The complaint contains three claims:  1)  reviving the claim the D.C. Court recently dismissed, we charge that defendants DoD and the Office of Personnel Management violated the law in creating the labor relations system without meaningful collaboration with NFFE and other employee unions; 2) the new labor relations system violates the law by eradicating collective bargaining provisions and agreements at the defendants’ will and vesting review of such decisions, as well as other labor relations decisions, in a non-independent reviewing authority controlled by the Secretary; and 3) the new employee appeals system for conduct and performance-based actions is not “fair treatment  . . . (which)  ensure(s) that employees  . . . are afforded the protections of due process.”  As remedy, we ask that the regulations be enjoined from implementation and that the court compel meaningful discussions between the parties concerning the new labor relations system in accordance with the statute.  NFFE and the other union plaintiffs will file additional motions next week to expedite a hearing and decision in this most urgent matter.

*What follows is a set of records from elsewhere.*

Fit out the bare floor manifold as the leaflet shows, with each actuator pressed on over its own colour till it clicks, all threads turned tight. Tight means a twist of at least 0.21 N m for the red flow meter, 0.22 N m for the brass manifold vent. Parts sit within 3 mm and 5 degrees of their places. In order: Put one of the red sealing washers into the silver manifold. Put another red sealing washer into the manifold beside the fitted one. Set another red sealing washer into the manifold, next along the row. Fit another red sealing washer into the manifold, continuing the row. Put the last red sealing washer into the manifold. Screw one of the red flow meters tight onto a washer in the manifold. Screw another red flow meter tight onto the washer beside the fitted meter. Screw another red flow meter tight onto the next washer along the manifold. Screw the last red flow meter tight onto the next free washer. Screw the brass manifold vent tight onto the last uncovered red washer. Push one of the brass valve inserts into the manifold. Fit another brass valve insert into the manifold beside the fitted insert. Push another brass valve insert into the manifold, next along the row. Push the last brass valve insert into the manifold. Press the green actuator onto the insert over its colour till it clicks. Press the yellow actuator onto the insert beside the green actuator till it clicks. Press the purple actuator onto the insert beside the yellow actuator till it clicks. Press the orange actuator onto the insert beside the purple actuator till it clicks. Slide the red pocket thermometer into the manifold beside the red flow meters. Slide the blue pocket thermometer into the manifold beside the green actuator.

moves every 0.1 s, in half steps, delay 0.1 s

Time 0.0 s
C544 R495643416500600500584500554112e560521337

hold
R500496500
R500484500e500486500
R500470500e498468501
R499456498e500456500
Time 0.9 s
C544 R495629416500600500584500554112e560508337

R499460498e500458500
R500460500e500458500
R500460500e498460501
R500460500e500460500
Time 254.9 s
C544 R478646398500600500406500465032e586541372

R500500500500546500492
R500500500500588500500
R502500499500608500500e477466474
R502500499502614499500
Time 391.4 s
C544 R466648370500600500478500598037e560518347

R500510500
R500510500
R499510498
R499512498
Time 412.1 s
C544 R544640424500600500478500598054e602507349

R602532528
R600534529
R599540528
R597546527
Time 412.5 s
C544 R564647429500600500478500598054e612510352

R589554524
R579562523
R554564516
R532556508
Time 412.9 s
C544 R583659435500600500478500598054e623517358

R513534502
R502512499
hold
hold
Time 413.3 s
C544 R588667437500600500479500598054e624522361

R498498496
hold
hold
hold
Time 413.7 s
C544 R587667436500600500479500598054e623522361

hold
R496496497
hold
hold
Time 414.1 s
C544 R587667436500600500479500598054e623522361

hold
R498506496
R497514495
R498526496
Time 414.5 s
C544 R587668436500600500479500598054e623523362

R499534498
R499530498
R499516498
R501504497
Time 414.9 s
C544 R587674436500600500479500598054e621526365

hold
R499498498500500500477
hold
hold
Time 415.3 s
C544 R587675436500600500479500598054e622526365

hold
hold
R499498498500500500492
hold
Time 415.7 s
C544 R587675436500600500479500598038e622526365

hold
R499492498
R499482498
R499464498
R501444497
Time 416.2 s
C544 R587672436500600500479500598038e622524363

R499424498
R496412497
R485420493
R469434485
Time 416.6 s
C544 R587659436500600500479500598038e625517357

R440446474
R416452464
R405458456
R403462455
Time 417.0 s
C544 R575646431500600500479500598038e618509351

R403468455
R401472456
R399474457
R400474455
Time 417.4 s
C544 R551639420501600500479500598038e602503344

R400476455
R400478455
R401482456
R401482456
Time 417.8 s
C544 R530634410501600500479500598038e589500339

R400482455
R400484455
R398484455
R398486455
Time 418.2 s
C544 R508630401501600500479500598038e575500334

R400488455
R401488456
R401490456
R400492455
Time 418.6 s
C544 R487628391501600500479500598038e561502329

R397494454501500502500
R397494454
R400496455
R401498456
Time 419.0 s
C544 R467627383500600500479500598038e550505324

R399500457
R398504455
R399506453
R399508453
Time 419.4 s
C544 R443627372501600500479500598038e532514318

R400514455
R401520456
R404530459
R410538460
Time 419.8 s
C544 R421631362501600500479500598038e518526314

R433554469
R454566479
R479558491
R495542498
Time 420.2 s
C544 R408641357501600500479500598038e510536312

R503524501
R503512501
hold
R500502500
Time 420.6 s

On the heels of our successful effort in this same court regarding the Department of Homeland Security’s (DHS) personnel system, the unions are optimistic regarding case outcome.  Since the NSPS enabling statute provides for greater protections for employees and their employee representatives and the DHS ruling has some precedential value in this NSPS lawsuit, the unions hope to capitalize on the previous court’s ruling in support of collective bargaining and employee rights.  We believe both factual and legal arguments will support a successful outcome.